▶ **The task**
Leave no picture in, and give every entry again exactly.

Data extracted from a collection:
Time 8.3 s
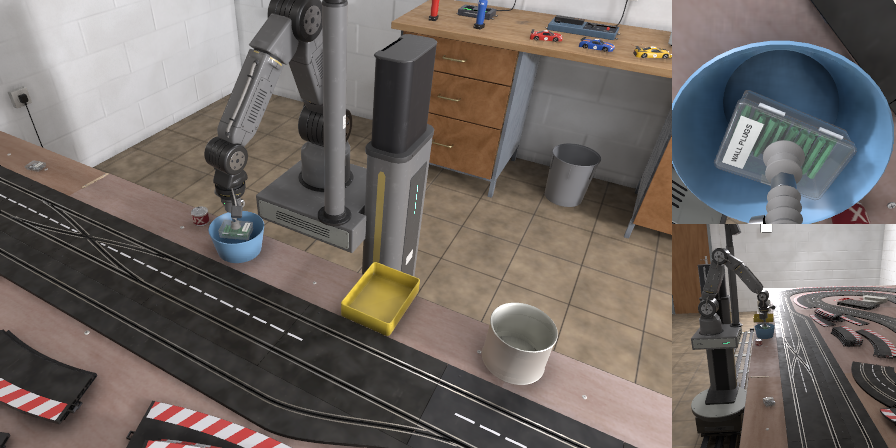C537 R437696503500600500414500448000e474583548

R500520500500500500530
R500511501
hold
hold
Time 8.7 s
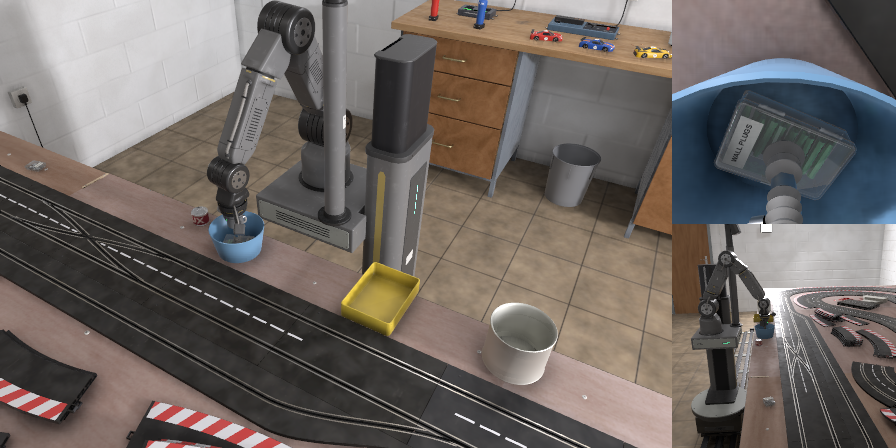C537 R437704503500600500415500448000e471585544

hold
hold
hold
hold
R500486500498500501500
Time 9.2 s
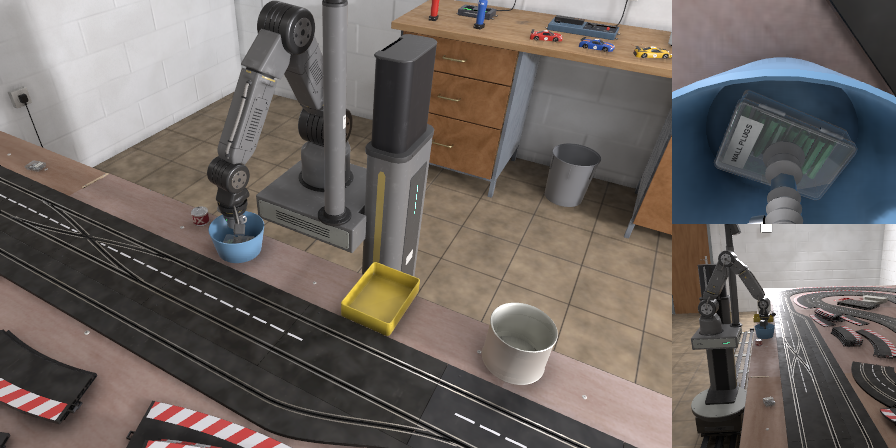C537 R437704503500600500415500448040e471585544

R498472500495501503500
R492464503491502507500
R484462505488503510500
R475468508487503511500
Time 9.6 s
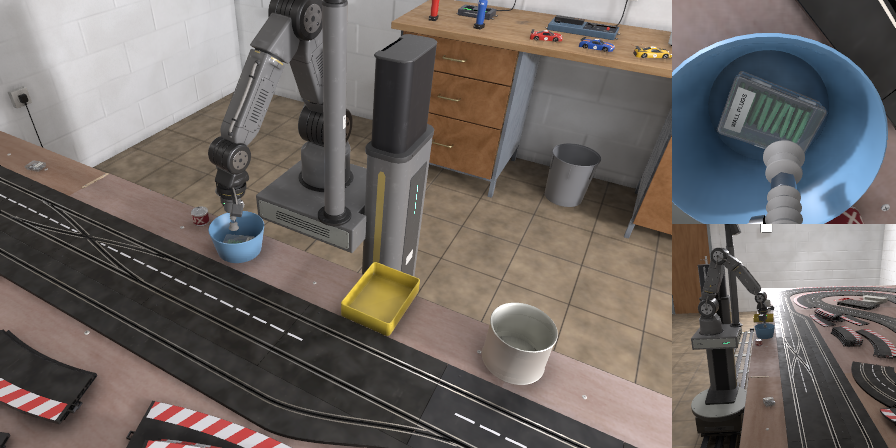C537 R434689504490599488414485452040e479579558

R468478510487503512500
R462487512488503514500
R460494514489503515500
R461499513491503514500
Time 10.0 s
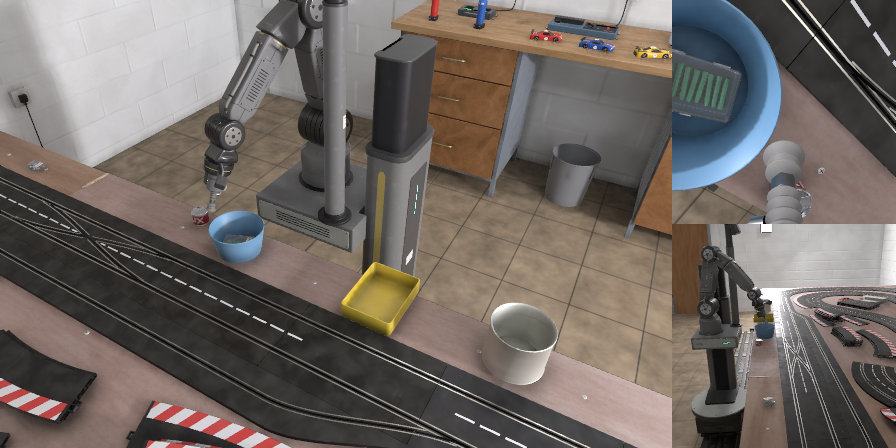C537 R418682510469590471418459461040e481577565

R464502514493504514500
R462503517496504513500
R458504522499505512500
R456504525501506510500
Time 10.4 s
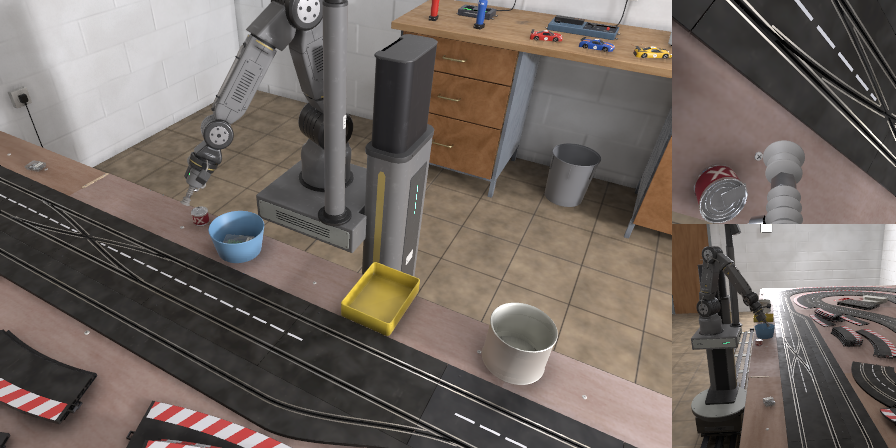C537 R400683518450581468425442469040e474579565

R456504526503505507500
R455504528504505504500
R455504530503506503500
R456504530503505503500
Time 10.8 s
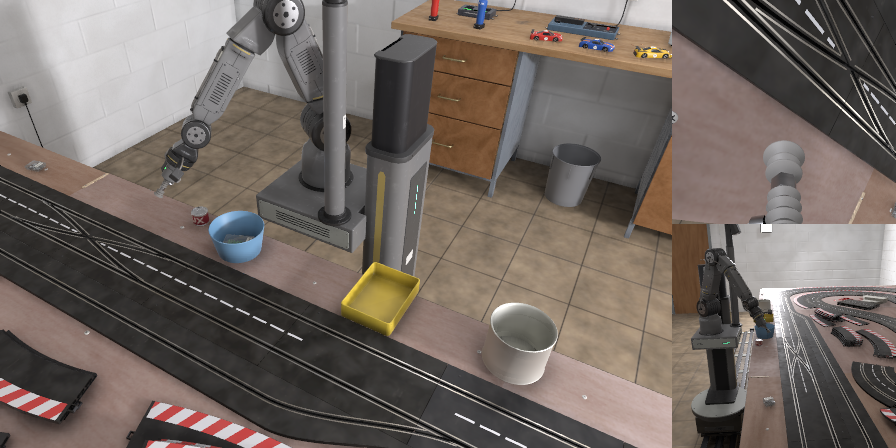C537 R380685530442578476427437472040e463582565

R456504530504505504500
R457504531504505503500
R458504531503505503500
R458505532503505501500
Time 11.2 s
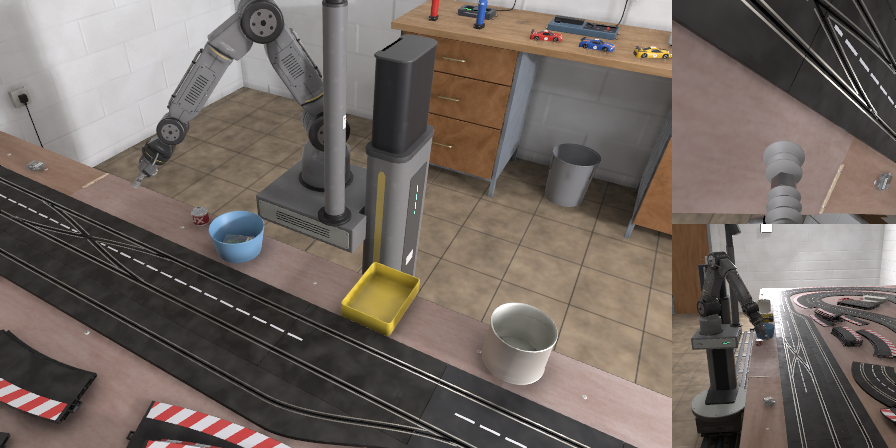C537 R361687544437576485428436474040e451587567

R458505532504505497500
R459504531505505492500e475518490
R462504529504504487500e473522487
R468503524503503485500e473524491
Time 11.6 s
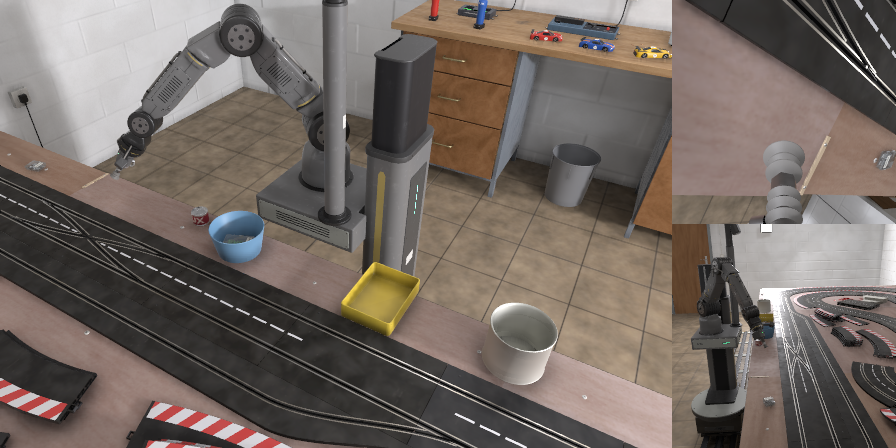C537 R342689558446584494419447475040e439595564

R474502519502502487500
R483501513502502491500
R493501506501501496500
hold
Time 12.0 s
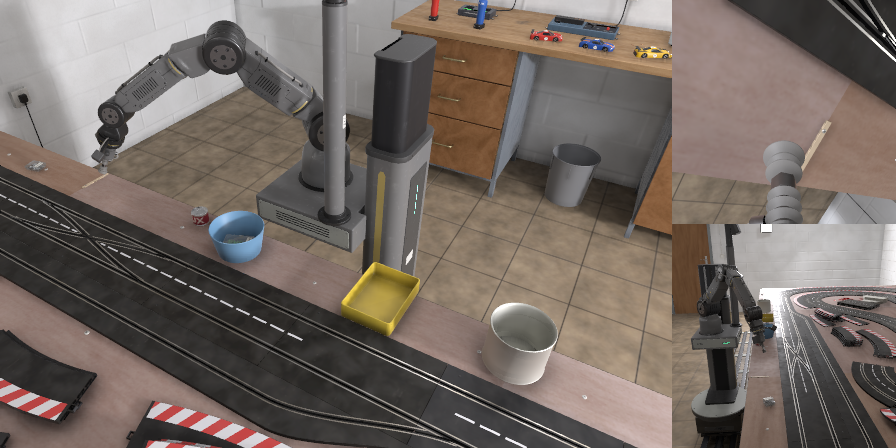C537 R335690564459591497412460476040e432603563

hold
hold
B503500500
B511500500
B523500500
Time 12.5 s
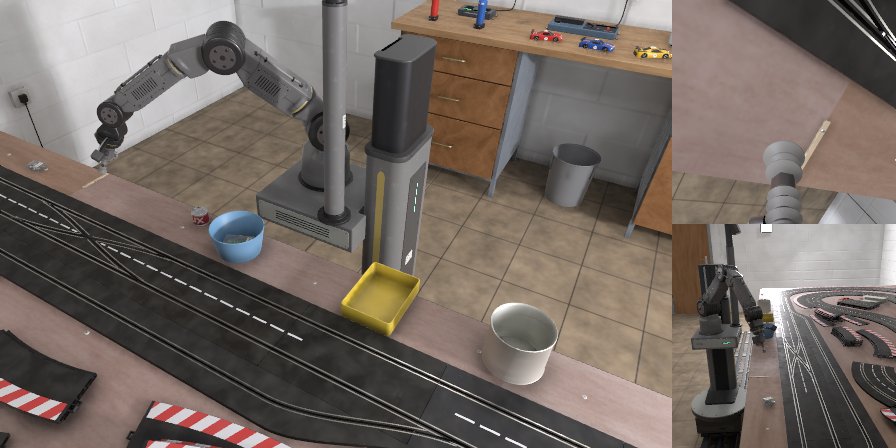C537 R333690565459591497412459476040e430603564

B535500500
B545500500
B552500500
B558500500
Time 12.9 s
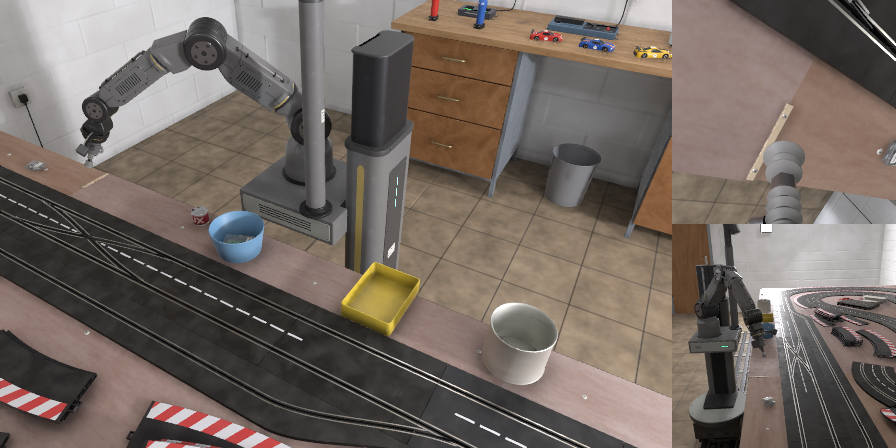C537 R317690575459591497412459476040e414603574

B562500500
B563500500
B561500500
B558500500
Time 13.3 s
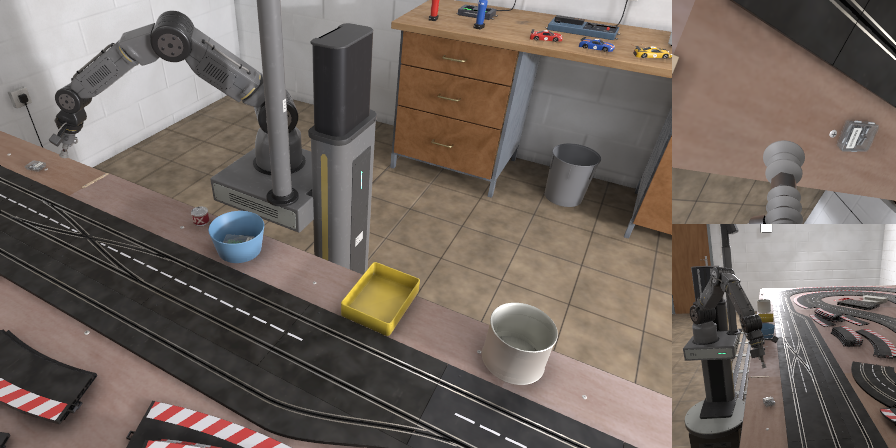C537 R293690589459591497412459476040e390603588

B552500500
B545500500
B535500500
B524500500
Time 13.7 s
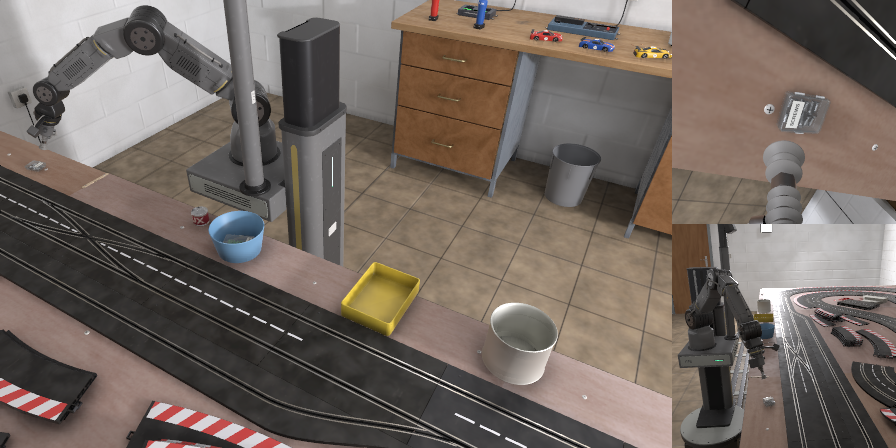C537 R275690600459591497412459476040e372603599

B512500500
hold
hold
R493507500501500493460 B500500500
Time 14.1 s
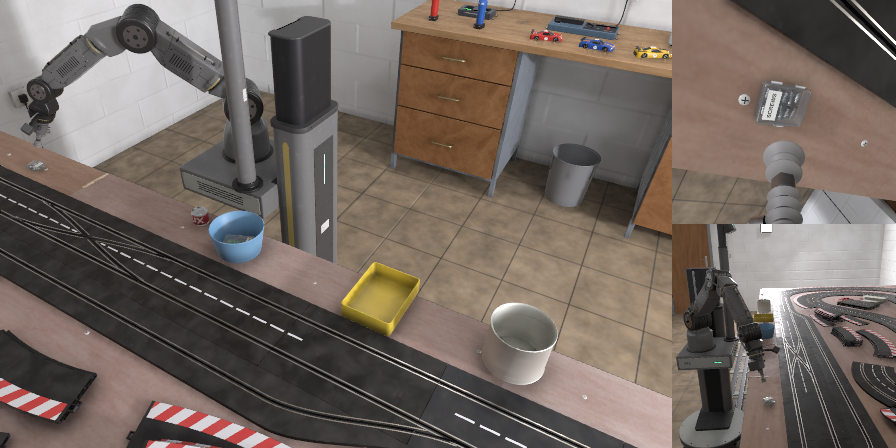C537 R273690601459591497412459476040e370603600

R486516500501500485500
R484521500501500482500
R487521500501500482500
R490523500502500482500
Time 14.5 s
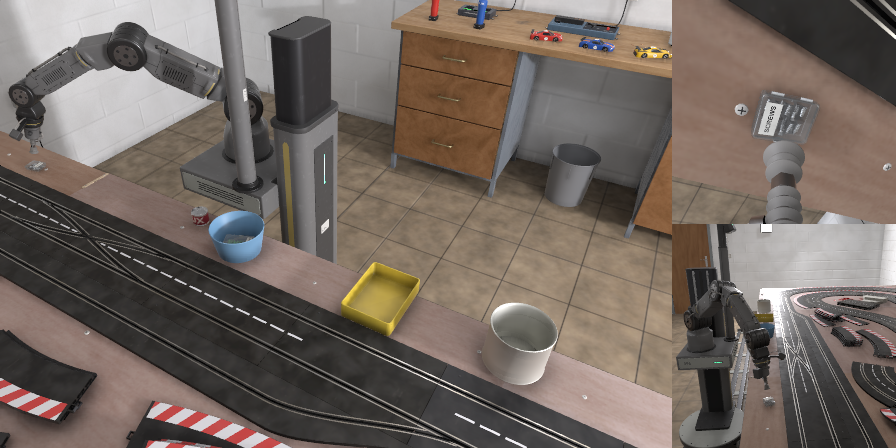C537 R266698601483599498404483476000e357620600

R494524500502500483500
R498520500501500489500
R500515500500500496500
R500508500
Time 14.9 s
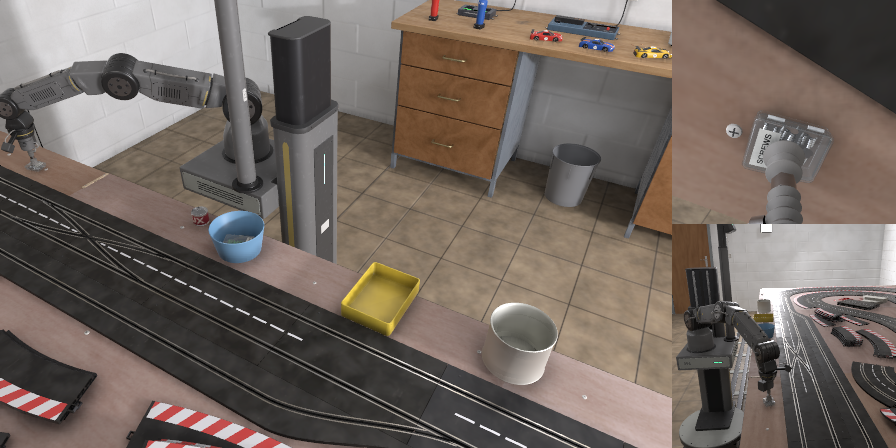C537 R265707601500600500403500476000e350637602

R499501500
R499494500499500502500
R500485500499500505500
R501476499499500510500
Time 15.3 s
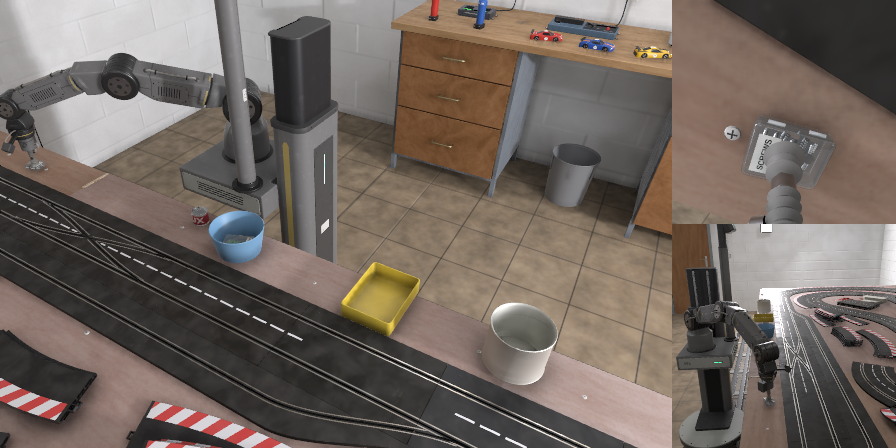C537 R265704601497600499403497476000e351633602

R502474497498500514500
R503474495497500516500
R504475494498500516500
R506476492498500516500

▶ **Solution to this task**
Time 8.3 s
C537 R437696503500600500414500448000e474583548

R500520500500500500530
R500511501
hold
hold
Time 8.7 s
C537 R437704503500600500415500448000e471585544

hold
hold
hold
hold
R500486500498500501500
Time 9.2 s
C537 R437704503500600500415500448040e471585544

R498472500495501503500
R492464503491502507500
R484462505488503510500
R475468508487503511500
Time 9.6 s
C537 R434689504490599488414485452040e479579558

R468478510487503512500
R462487512488503514500
R460494514489503515500
R461499513491503514500
Time 10.0 s
C537 R418682510469590471418459461040e481577565

R464502514493504514500
R462503517496504513500
R458504522499505512500
R456504525501506510500
Time 10.4 s
C537 R400683518450581468425442469040e474579565

R456504526503505507500
R455504528504505504500
R455504530503506503500
R456504530503505503500
Time 10.8 s
C537 R380685530442578476427437472040e463582565

R456504530504505504500
R457504531504505503500
R458504531503505503500
R458505532503505501500
Time 11.2 s
C537 R361687544437576485428436474040e451587567

R458505532504505497500
R459504531505505492500e475518490
R462504529504504487500e473522487
R468503524503503485500e473524491
Time 11.6 s
C537 R342689558446584494419447475040e439595564

R474502519502502487500
R483501513502502491500
R493501506501501496500
hold
Time 12.0 s
C537 R335690564459591497412460476040e432603563

hold
hold
B503500500
B511500500
B523500500
Time 12.5 s
C537 R333690565459591497412459476040e430603564

B535500500
B545500500
B552500500
B558500500
Time 12.9 s
C537 R317690575459591497412459476040e414603574

B562500500
B563500500
B561500500
B558500500
Time 13.3 s
C537 R293690589459591497412459476040e390603588

B552500500
B545500500
B535500500
B524500500
Time 13.7 s
C537 R275690600459591497412459476040e372603599

B512500500
hold
hold
R493507500501500493460 B500500500
Time 14.1 s
C537 R273690601459591497412459476040e370603600

R486516500501500485500
R484521500501500482500
R487521500501500482500
R490523500502500482500
Time 14.5 s
C537 R266698601483599498404483476000e357620600

R494524500502500483500
R498520500501500489500
R500515500500500496500
R500508500
Time 14.9 s
C537 R265707601500600500403500476000e350637602

R499501500
R499494500499500502500
R500485500499500505500
R501476499499500510500
Time 15.3 s
C537 R265704601497600499403497476000e351633602

R502474497498500514500
R503474495497500516500
R504475494498500516500
R506476492498500516500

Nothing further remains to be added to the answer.